How do I get refresh token using GIDSignIn and GTMOAuth2Authentication in iOS?

Question

I am writing an iOS app that uses Google's GIDSignIn [1] to sign in users and GTLServiceYoutube to execute queries against Youtube (uploading videos and retrieving Youtube video lists).

This works fine when the user first logs in but after approximately one hour, the access token expires and the user is no longer able to execute queries with GTLServiceYoutube due to a 401 error (invalid credentials).

I use the following code to set the GTMOAuth2Authentication after successful login:

- (void)signIn:(GIDSignIn *)signIn didSignInForUser:(GIDGoogleUser *)user withError:(NSError *)error {

    if (error == nil) {
        [self setAuthorizerForSignIn:signIn user:user];
    }
    [super signIn:signIn didSignInForUser:user withError:error];
}

- (void)setAuthorizerForSignIn:(GIDSignIn *)signIn user:(GIDGoogleUser *)user {
     GTMOAuth2Authentication *auth = [[GTMOAuth2Authentication alloc] init];

    [auth setClientID:signIn.clientID];
    [auth setClientSecret:[[NSBundle mainBundle] objectForInfoDictionaryKey:@"GoogleClientSecret"]];
    [auth setUserEmail:user.profile.email];
    [auth setUserID:user.userID];
    [auth setAccessToken:user.authentication.accessToken];
    [auth setRefreshToken:user.authentication.refreshToken];
    [auth setExpirationDate: user.authentication.accessTokenExpirationDate];
    [[UserManager sharedInstance].youTubeService setAuthorizer:auth];
}

where [[UserManager sharedInstance].youTubeService is an instance of GTLServiceYouTube.

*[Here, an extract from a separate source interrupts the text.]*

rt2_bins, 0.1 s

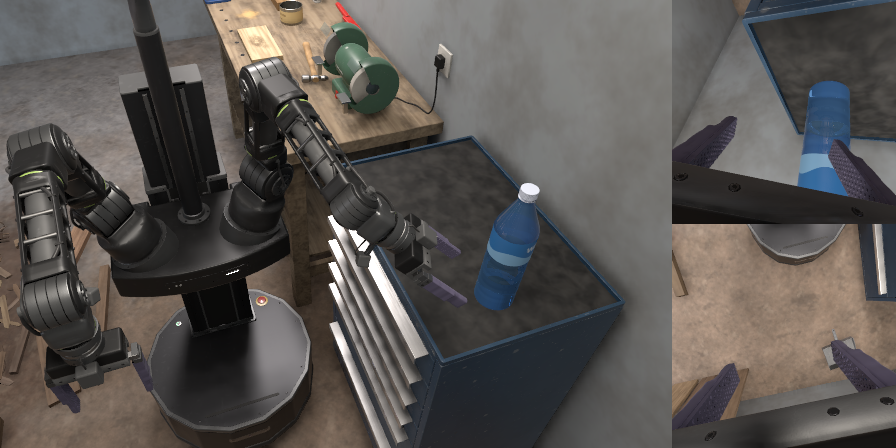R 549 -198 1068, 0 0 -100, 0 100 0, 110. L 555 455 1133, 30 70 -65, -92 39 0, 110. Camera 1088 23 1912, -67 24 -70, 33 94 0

The only problem is with the GTLServiceYouTube. GIDSignIn seems to handle the refresh tokens, so that the user is always logged in after the first login. But the GTLOAuth2Authentication only works on the first login and is broken after one hour.

So my question is: Am I doing something wrong here? Or am I missing something to get the proper access token in GTMOAuth2Authentication after refresh?

[1] https://developers.google.com/identity/sign-in/ios/api/interface_g_i_d_sign_in

Answer 1

I believe the correct way to do this is by signing the user back in when the app is reopened or the token needs to be refreshed. This can be done by calling [[GIDSignIn sharedInstance] signInSilently] and then, when it finishes signing in update the keychain or datastore with your new auth tokens.

Answer 2

As of GoogleSignIn 2.1.0, making a call to [GIDSignIn sharedInstance].signInSilently; updates the credentials stored in [GIDSignIn sharedInstance].currentUser.authentication.

Run pod update on your project to update to the 2.1.0 SDK if you're using Cocoapods.